NEW YORK (Reuters) - A tidal wave of layoffs washed across the world on Monday, sending tens of thousands of workers into joblessness as the pain of the global recession worsened.
Amid reports of tumbling corporate profits, dire outlooks and a lowered global growth forecast from the International Monetary Fund, companies in Europe and the United States announced they would cut employees in a dramatic effort to reduce costs and keep their businesses afloat.
Despite the corporate gloom, markets rallied on some of Monday’s other news: No. 1 drugmaker Pfizer Inc said it would buy rival Wyeth for $68 billion, Barclays said it had no need to raise capital and sales of existing U.S. homes unexpectedly rose 6.5 percent.
“In the midst of a global recession, here is Pfizer, hopefully spending their dollars wisely,” said Andre Bakhos, president of Princeton Financial Group in New Brunswick, New Jersey. “It adds a little confidence that all is not lost.”
But the darkening view was reinforced by a dismal revised outlook from the IMF, which slashed its forecast for 2009 global growth to 0.5 percent from 2.2 percent in its last economic outlook in November, a source told Reuters.
The IMF saw the U.S. economy contracting 1.6 percent in 2009, with the euro zone shrinking 2 percent and Japan contracting 2.6 percent, according to the source.
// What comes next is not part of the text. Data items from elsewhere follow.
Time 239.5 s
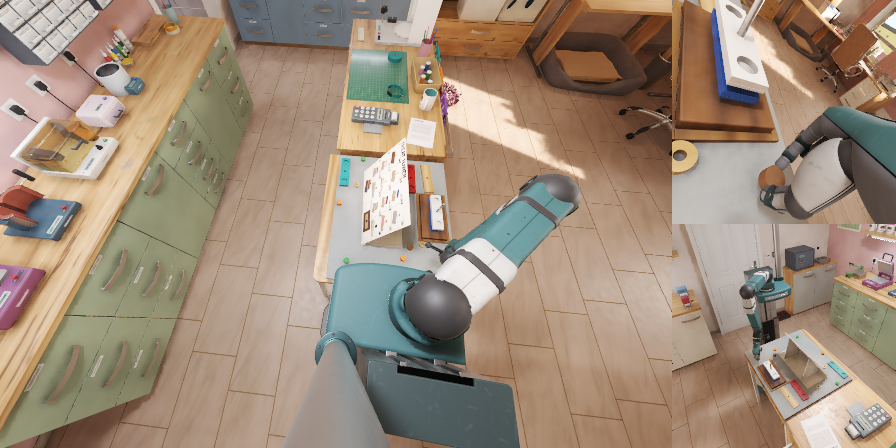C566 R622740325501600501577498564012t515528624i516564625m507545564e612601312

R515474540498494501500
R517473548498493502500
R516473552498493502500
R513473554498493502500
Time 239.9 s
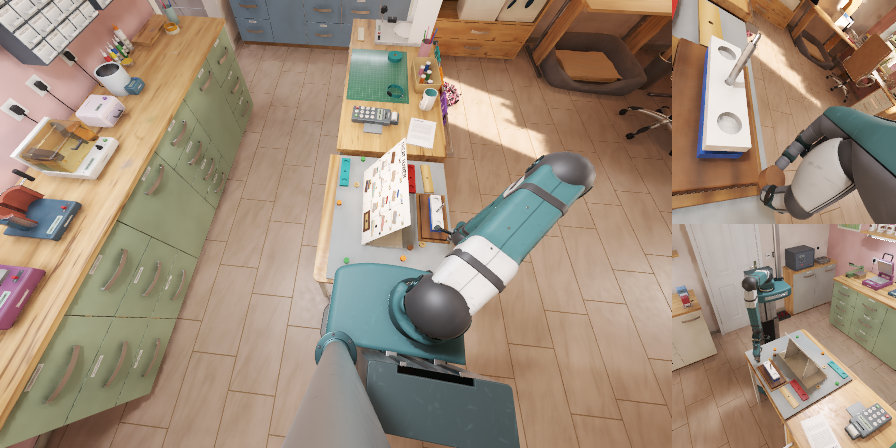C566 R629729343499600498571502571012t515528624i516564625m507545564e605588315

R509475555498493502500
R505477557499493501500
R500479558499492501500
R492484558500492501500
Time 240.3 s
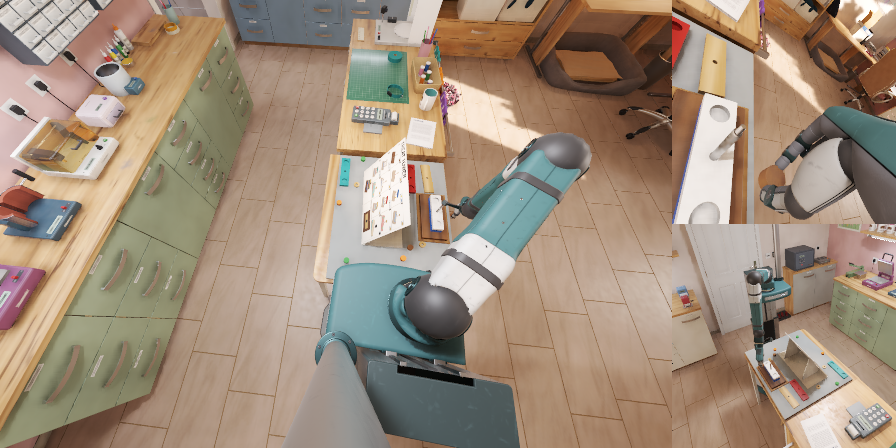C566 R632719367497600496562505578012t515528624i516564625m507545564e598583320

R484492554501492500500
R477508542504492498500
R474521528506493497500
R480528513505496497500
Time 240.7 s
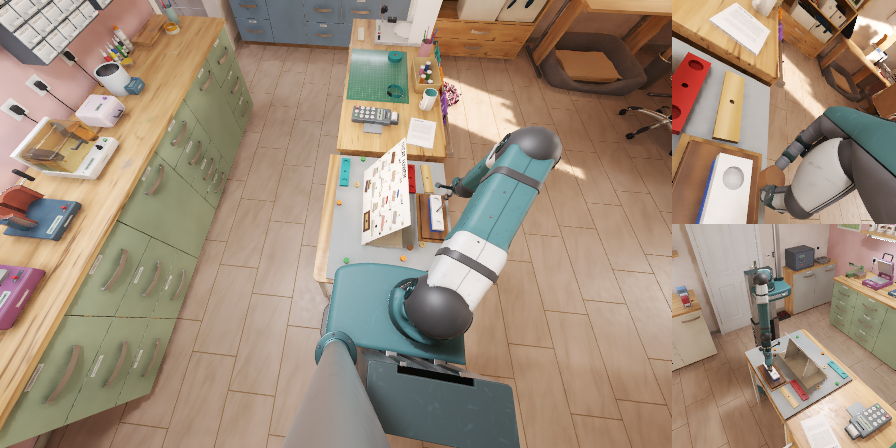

The IMF pegged 2010 world growth at 3 percent.
The tsunami of layoff announcements, affecting more than 70,000 workers, started in Europe, with electronics maker Philips reporting 6,000 job cuts as it posted a bigger-than-expected 1.5 billion euro ($1.9 billion) loss, its first quarterly loss since 2003.
ING cut 7,000 of its 130,000 jobs, replaced its CEO and got guarantees from the Dutch government as other European banks sought to reassure investors they are coming to grips with the turmoil in financial markets.
Corus, Europe’s second-largest steelmaker, said 3,500 jobs would go worldwide, including 2,500 in Britain, as the company, owned by India’s Tata Steel, sought to boost operating profit.
In the United States, Caterpillar, the world’s largest maker of heavy equipment, said it would eliminate nearly 20,000 jobs, reported a 32 percent drop in profit and forecast the weakest year for business since the end of World War Two.
Sprint Nextel Corp the No. 3 U.S. mobile service provider, said it will cut up to 8,000 jobs, or about 14 percent of its workforce. [ID:nN26368948] Retailer Home Depot Inc said it will cut 7,000 jobs, or about 2 percent of its workforce.
Chip maker Texas Instruments said it was cutting 12 percent of its workforce, including 1,800 layoffs and 1,600 voluntary departures [ID:nN2638388], and car maker General Motors Corp said it would lay off 2,000 more workers at two assembly plants.
On the flip side of Pfizer’s deal for Wyeth, Pfizer said it will cut 15 percent of the companies’ combined 130,000 workers -- about 19,500 jobs.
Major U.S. indexes rose. The Dow Jones Industrial Average gained 0.5 percent and the broader S&P 500 was up 0.6 percent. Bond prices fell as the increase in existing-home sales raised questions whether the housing market was as weak as thought. European stocks rose, with Europe’s FTSE 300 index closing 3.2 percent higher.
Gold climbed above $900 an ounce, the highest in more than three months.
Governments around the world focused on stimulus packages to grapple with the financial crisis.
U.S. President Barack Obama’s spokesman, Robert Gibbs, told reporters the president “would do everything in his power to ensure the financial system does not collapse,” after a weekend in which Republicans voiced objections to Obama’s stimulus proposals.
Obama’s choice to help lead the government effort, Treasury Secretary-designate Timothy Geithner, won Senate approval after a delay due to qualms over his underpayment, since rectified, of some personal taxes earlier this decade.
Geithner is expected to be sworn in quickly and within weeks will likely unveil reforms to the $700 billion financial bailout program to provide more support for housing and credit markets and possibly to absorb troubled assets from banks.
Canada will spend C$7 billion ($5.7 billion) on infrastructure over the next two years, a government minister said, and officials said Canada will run budget deficits totaling C$64 billion over the next two years.
“We not only create jobs and economic activity now, we also improve our economic competitiveness for decades to come,” said Minister of Transport John Baird.
The Norwegian government presented a $2.87 billion fiscal stimulus package to prevent a surge in unemployment.
In Iceland, however, the government of Prime Minister Geir Haarde collapsed under the pressures of the financial crisis.
Banks have borne the brunt of the credit crisis, which was sparked by mass defaults on U.S. home loans. The sector has seen a wave of consolidation as leading banks around the world have collapsed or been taken over.
But shares in Britain’s Barclays leaped 73 percent after it said its projected 2008 pretax profit of more than 5.3 billion pounds ($7.3 billion) would include significant writedowns of 8 billion pounds and that the bank had made a good start to 2009.